At the end of last semester, Yale students published a petition calling on the English Department “to decolonize — not diversify — its course offerings.” The debate was picked up by national media and has continued this fall.

It’s not that the English Department doesn’t offer courses on African-American writers, postcolonial writers or feminist and queer theory; it has done so for many years. It’s that the undergraduate major classifies such courses as the periphery — like colonies subjected to an imperial power — around the core of “Major English Poets,” the prerequisite course on eight white men: Chaucer, Spenser, Donne, Milton, Pope, Wordsworth, Eliot (T. S., not George).

For some of my colleagues, this sequence is what the periodic table of elements is to the chemist: The subject they teach isn’t imaginable without this basic foundation, and they expect mastery of it by students in upper-level courses. They find it hard to give up this sequence even when students say it makes them feel unwelcome. But not only does this requirement turn away potential majors, it discourages nonmajors from trying a class or two, because it suggests all our courses will be tinged with dead-white-men conservatism.

Instead, our most popular course is the one that teaches students how to write academic papers while scrupulously avoiding fiction and poetry.  It’s a useful course, to be sure, but what does its growth say about our commitment to imaginative literature?

We are, in effect, steering generations of Yale students away from the kinds of courses they most need. We should “decolonize” the English major, but not just for the reasons the petition cites.

I took a course like “Major English Poets” in my first year in college. When we got to Wordsworth’s “the picture of the mind revives again” — not in the mind, but of the mind — I was hooked. Revisiting the picturesque ruins of Tintern Abbey after five years, the poet realizes that what he remembers is not so much the beautiful land — and ruin-scape itself but the scene-making power of his own mind: his imagination.

Everyone from chemists to policymakers needs to exercise their powers of imagination: It’s the “what if?” part of the brain that journeys to unvisited territory and tries out new ideas.
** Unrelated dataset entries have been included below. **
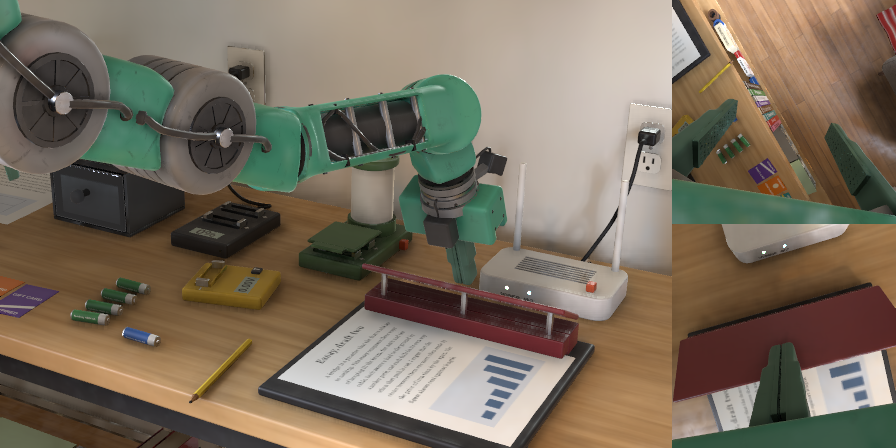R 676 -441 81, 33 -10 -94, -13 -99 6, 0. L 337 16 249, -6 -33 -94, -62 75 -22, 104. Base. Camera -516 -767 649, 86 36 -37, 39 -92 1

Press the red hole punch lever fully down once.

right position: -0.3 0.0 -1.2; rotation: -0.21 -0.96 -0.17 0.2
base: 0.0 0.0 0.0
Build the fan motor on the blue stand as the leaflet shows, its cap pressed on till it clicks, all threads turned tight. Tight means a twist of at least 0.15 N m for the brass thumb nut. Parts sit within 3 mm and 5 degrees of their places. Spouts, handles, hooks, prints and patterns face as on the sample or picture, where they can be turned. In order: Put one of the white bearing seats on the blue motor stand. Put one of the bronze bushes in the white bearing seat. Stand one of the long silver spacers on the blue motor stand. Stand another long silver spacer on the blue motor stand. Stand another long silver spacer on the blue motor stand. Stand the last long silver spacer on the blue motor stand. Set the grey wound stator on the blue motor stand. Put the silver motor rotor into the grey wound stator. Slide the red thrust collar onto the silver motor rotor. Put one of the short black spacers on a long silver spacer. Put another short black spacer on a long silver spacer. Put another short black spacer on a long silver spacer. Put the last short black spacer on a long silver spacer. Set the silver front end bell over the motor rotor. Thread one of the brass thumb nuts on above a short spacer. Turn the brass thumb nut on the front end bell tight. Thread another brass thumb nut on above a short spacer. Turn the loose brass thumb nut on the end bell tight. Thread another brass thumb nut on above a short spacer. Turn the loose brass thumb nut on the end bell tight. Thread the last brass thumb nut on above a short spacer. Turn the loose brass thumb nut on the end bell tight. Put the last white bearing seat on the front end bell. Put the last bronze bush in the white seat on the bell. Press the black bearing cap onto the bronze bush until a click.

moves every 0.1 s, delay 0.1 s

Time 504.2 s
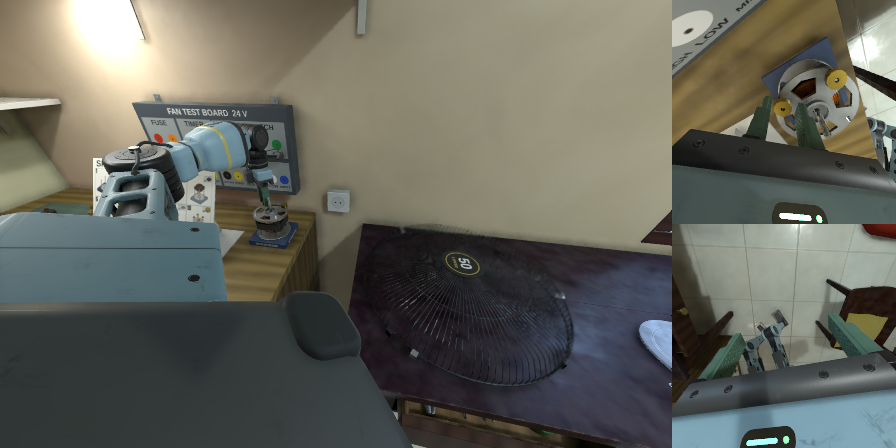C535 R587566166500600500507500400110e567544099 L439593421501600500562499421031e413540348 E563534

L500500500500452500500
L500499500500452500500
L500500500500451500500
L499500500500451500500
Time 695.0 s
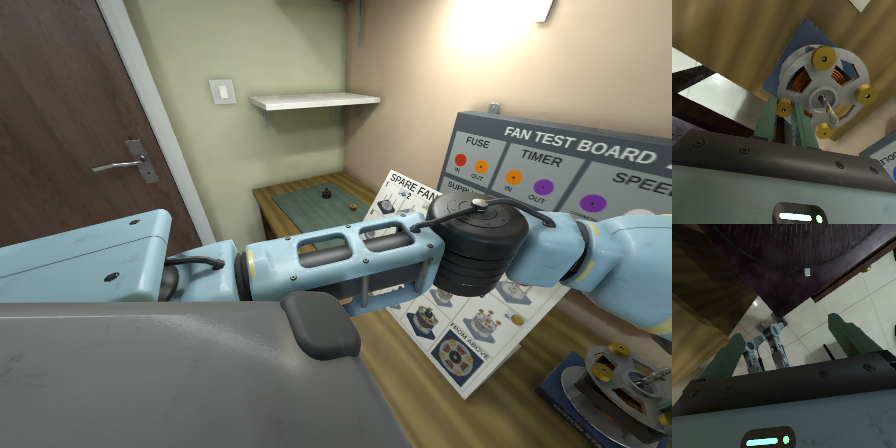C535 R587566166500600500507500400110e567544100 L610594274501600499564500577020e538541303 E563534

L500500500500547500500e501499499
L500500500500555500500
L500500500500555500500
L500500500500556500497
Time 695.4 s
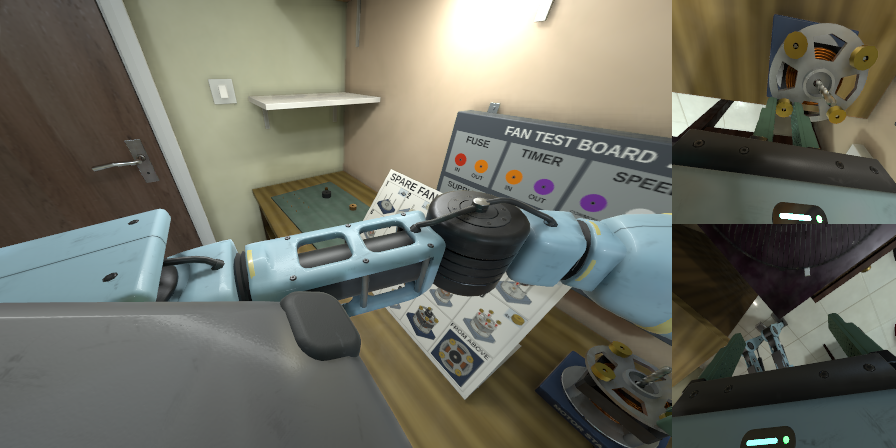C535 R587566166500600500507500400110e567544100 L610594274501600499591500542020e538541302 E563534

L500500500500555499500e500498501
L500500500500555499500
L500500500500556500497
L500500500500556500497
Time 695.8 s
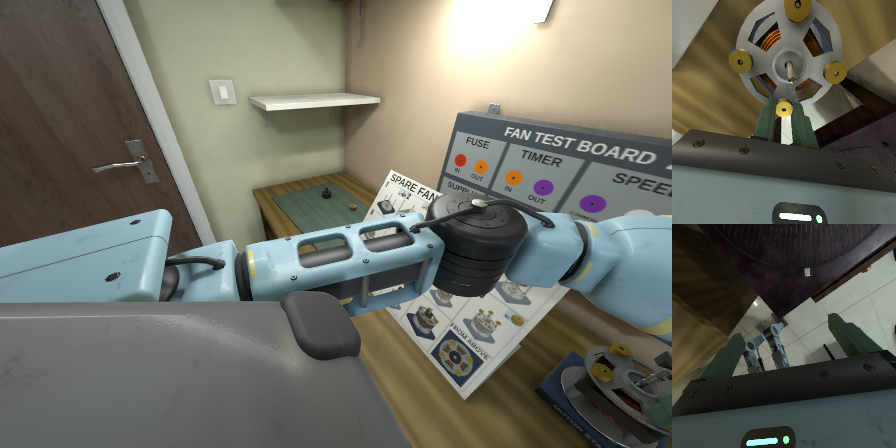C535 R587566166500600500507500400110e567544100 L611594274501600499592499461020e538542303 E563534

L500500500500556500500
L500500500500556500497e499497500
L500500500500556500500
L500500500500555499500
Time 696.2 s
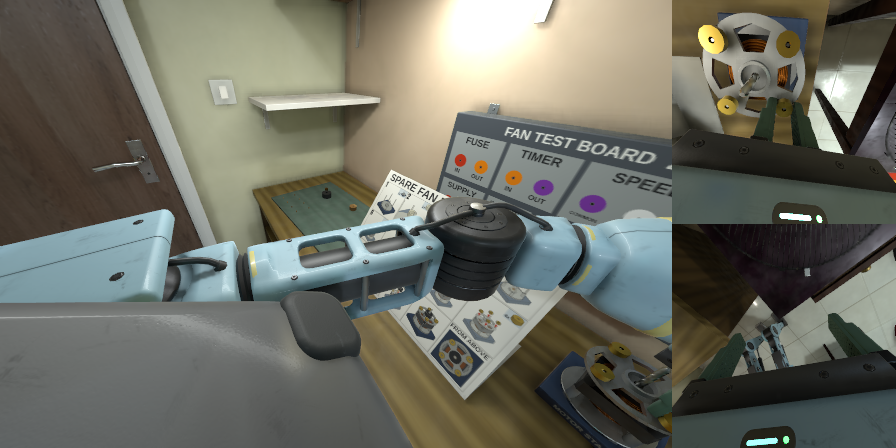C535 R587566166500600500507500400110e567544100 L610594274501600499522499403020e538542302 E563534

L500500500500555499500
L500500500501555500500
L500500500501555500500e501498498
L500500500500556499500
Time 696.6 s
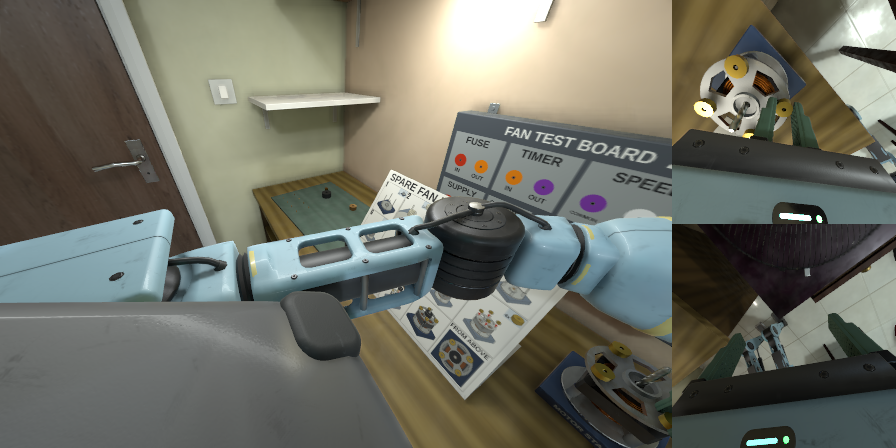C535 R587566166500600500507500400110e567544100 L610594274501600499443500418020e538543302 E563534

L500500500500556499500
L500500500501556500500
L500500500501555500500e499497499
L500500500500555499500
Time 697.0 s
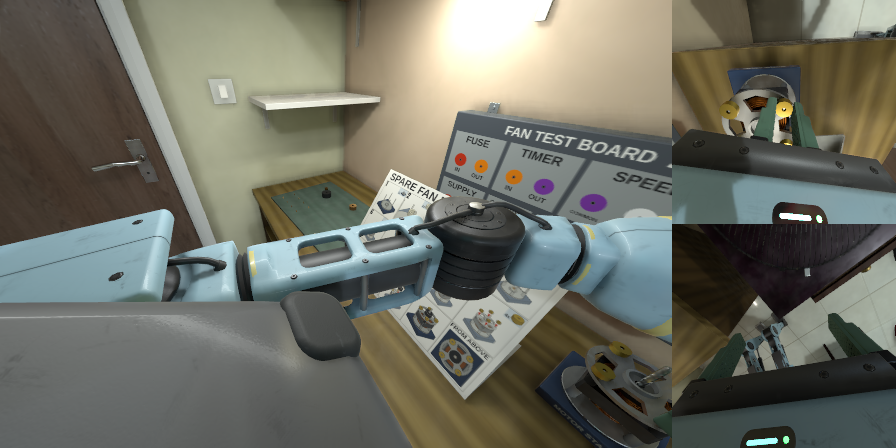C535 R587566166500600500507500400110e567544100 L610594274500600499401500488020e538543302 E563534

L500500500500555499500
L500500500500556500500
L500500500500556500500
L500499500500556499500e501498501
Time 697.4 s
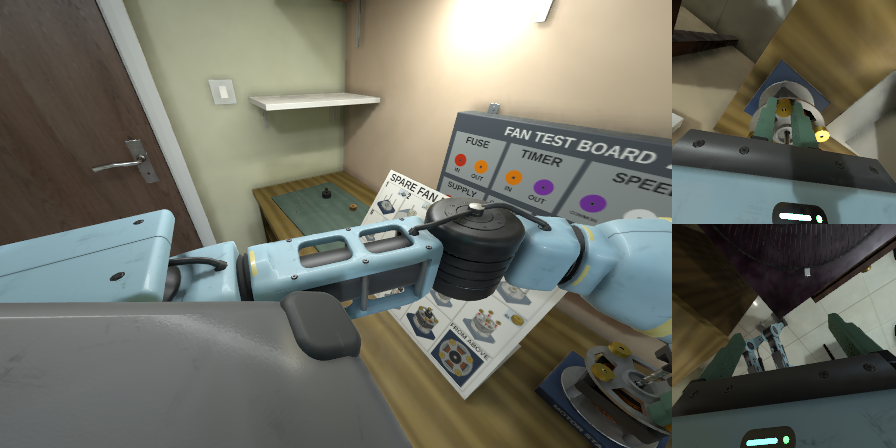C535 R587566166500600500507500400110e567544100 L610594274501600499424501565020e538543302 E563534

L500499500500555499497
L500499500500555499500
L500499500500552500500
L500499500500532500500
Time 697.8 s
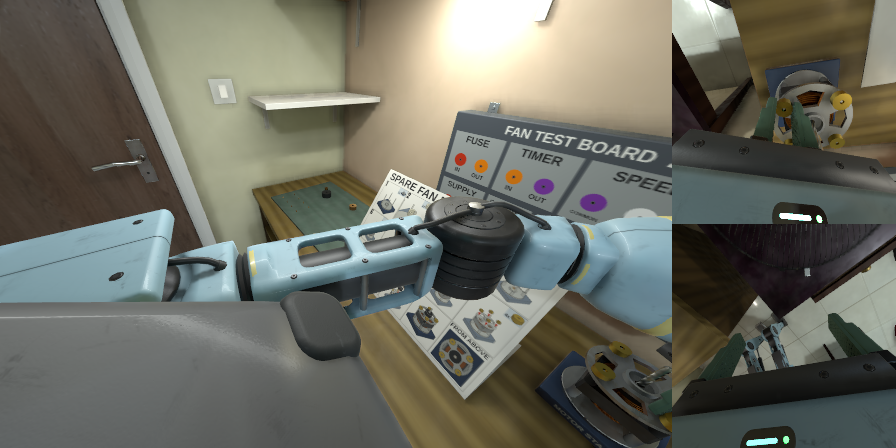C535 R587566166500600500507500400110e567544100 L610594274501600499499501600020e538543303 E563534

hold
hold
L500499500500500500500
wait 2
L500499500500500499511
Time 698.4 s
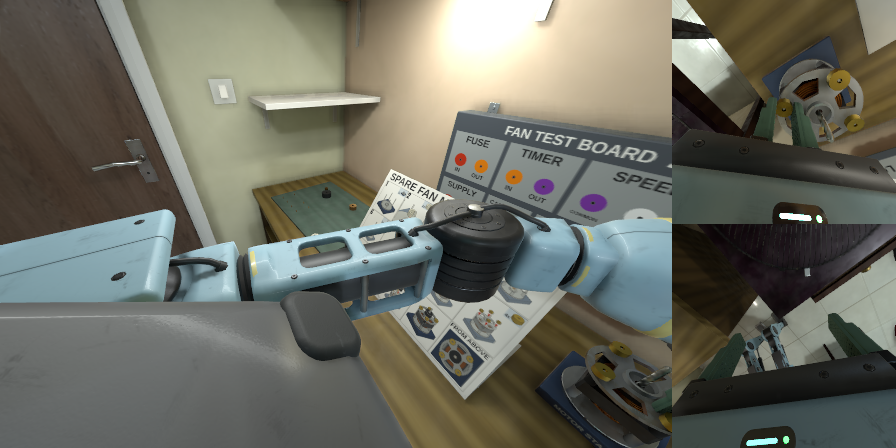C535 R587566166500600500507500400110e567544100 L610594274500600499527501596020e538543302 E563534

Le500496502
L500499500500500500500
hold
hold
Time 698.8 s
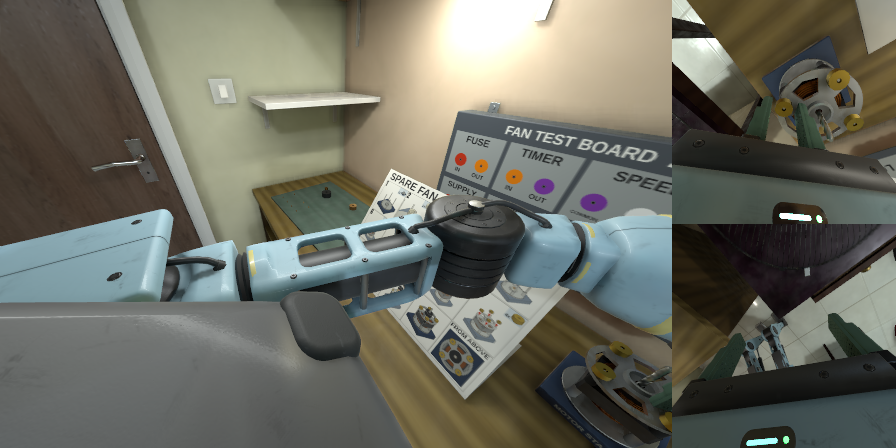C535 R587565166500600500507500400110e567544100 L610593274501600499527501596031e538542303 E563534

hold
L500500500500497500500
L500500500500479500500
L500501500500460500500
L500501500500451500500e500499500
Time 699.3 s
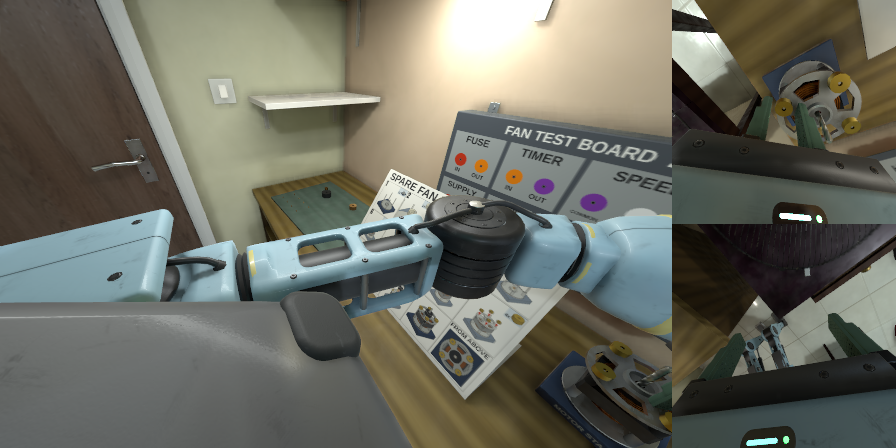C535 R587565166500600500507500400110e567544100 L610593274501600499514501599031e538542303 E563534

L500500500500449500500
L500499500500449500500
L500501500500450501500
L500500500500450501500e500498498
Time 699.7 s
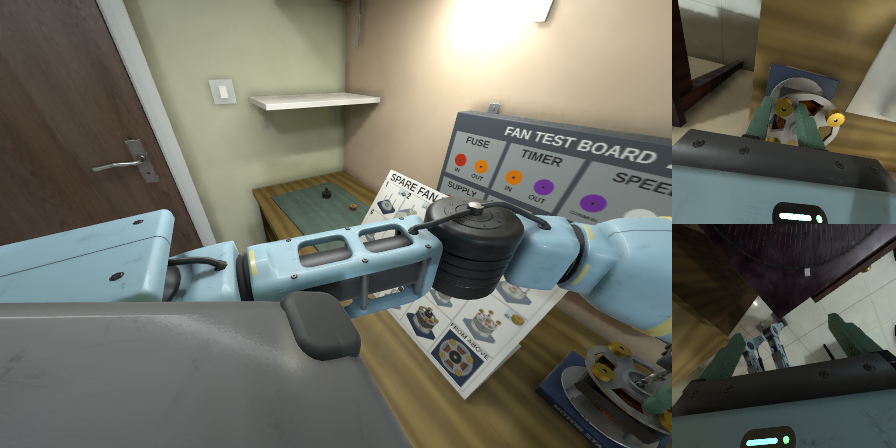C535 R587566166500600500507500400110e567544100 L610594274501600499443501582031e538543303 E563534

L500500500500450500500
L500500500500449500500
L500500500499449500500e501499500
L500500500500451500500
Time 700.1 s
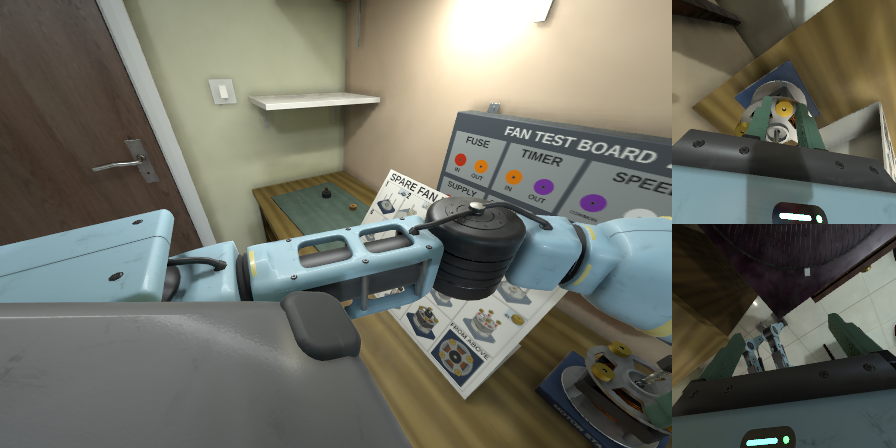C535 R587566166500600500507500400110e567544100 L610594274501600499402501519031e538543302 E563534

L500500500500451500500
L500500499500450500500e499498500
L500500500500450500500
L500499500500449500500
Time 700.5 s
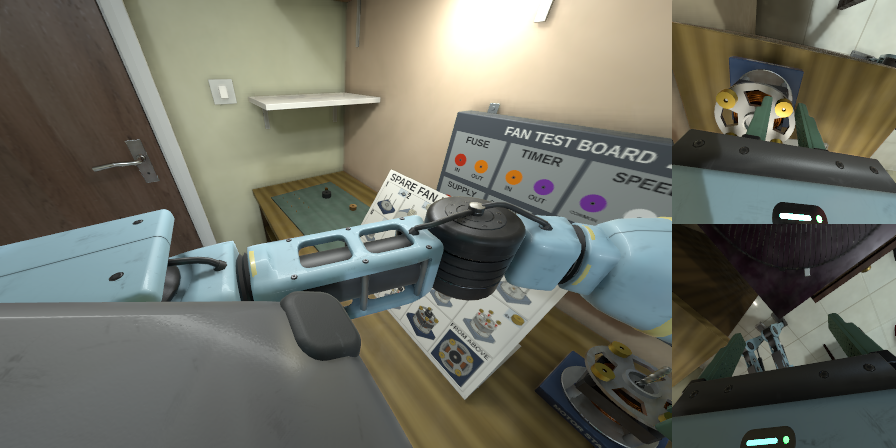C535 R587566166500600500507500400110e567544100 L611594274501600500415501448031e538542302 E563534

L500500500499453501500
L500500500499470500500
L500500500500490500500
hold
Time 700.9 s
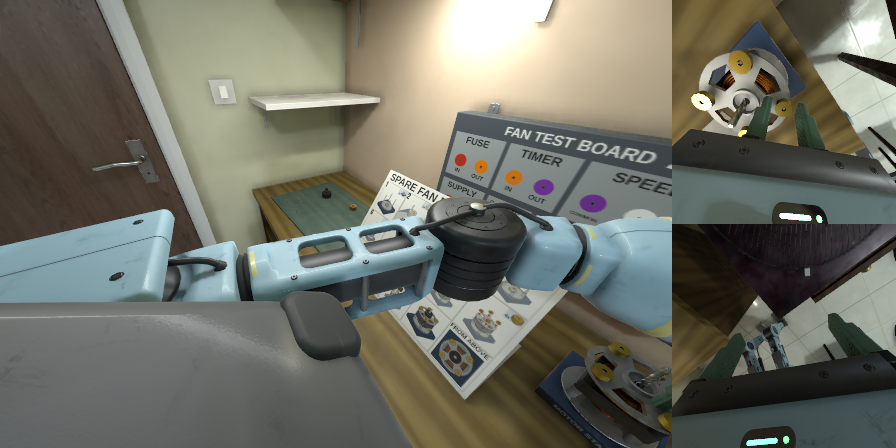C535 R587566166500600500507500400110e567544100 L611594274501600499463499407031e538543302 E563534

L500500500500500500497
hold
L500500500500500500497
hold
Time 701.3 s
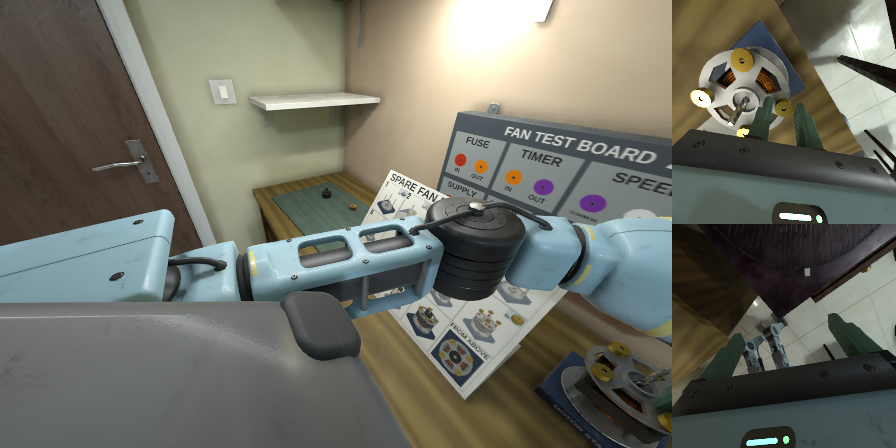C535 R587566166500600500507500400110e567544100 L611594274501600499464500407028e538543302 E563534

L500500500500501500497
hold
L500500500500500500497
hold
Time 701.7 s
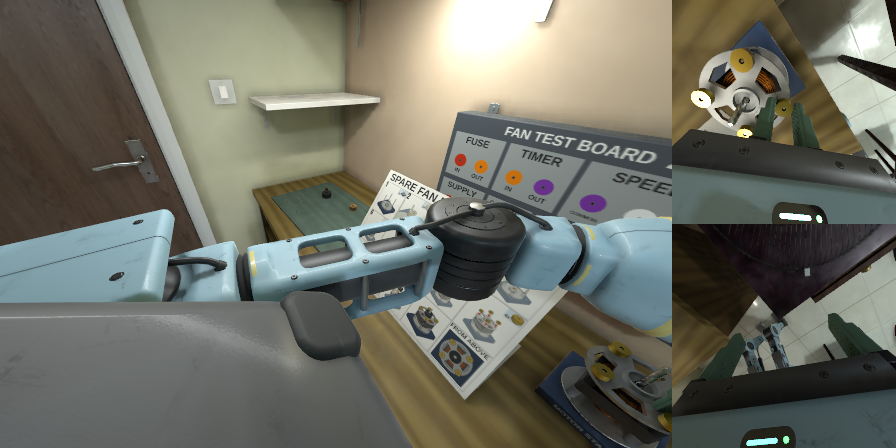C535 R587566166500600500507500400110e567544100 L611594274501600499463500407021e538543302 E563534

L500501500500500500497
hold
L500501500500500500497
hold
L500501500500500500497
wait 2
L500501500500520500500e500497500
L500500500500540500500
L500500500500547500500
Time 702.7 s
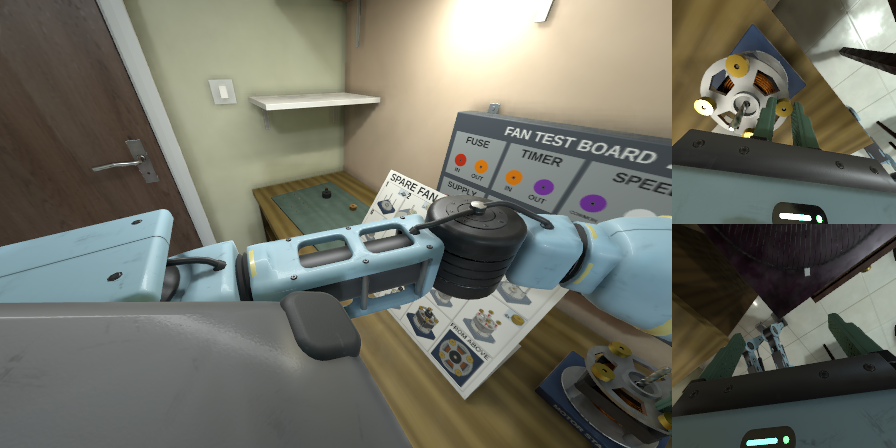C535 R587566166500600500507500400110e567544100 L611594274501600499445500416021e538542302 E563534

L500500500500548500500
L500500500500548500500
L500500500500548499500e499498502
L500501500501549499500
Whatever their futures hold, Yale students need to practice entering fictional worlds, empathizing beyond their range of experience and thinking — as many writers do, not just Wordsworth — about the mind’s capacity to create. They need to understand the tremendous power of stories.

But critically, I could have learned Wordsworth’s lesson just as well from Adrienne Rich, recommitting herself to poetry: “these words, these whispers, conversations / from which time after time the truth breaks moist and green.” Or from Audre Lorde, on the brink of fear: “the words become sabers / cutting my boundaries / to ribbons.”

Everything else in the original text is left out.